Interpersonal skills: “Possibly one of the most necessary elements of the job and this is where I feel designers often fall down. Some good designers find it hard to talk to those who do not understand what it is that they are trying to say—they get both frustrated and irritated and this comes across”.
Patience: “Because it is a very frustrating job…certainly in my experience. Mainly because my role has not been in place before and there is an awful lot of resistance to ‘another process’. The only way you can prove to them is to do it and this takes patience as the results are not immediate”.
Flexible yet prepared to be firm: “Must be able to give when it is appropriate to give and be hard line when you need to be hard line, it is being able to identify where you need to put your foot down and where you need to stand back”.
An eye for design: “I have an assistant working for me who is not a designer but she has a very good eye for design, so I can see how an individual can do the job without being a designer…although she does not possess practical design skills she has a very good eye for design and an appreciation of the process and an understanding of where creativity starts and stops and where pragmatism and logic comes in”.
Natural Ability: “There are elements of natural ability which are essential and you cannot create—and these would be an eye for creativity and an eye for design; if you haven’t got that, any amount of understanding processes and all that sort of thing is just not going to get anywhere”…“Clearly, when interviewing—you need to see something that gives you that comfort factor that they have an eye for design”.
Definition of Design Management: “For me design is communication and as Design Manager you are the custodian of the visual communication to the customer”..“Basically you are responsible for maintaining the consistency of the communication output to the customer”…“It is not just paper based—it is the entire question of how we communicate to our customer”.
Case study No 3 Clare Newton, The Chase
Background
Clare began work as a Design Manager for ‘The Chase’ in 1996 and she is one of four Design Managers within the Consultancy, having originally studied for a degree in Design and Technology which involved a quite practical approach to design—focusing upon graphic and furniture design; with additional elements such as Silversmithing.

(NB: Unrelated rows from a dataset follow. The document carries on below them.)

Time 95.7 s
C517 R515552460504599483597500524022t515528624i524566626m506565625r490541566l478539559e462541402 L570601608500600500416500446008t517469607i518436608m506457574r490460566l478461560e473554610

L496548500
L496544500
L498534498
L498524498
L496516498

As a graduate she began work in a very small publishing company as a Mac operator and typesetter. Although she was involved in page layout it was “very crafted typesetting, rather than graphic design”. Within this same company she was promoted to the role of Studio Manager where her role lay in over seeing the work on the printing press, along with the activities of the designers. She was responsible for the work of four designers, two of which were juniors, and a copywriter—making sure schedules were devised, work was completed on time and to a high standard.
From this role she then joined a company called ‘ADS’ in Piccadilly which specialised in Telemarketing but which had an art work division. Clare worked as
‘Account Handler’ although she relied on her own skills as this post was the first of
its kind within the company. A far more sound grounding in this role was gained when she began work at U.A. Simmons—an Advertising agency, also in Manchester. Working within a far more structured design studio she was taught a number of skills from handling clients effectively to general administration and paperwork skills. Clare then moved to ‘The Chase’ as Design Manager.
A total of twenty seven people work at ‘The Chase’ and these people are divided into three teams each comprised of one or two Senior Designers, a Creative Director, Junior Designers, a Team Leader and a Design Manager (of which there are four in total).
The teams themselves are client based and work with specific clients; Alison’s team being primarily responsible for the Co-op bank, along with a few very much smaller clients.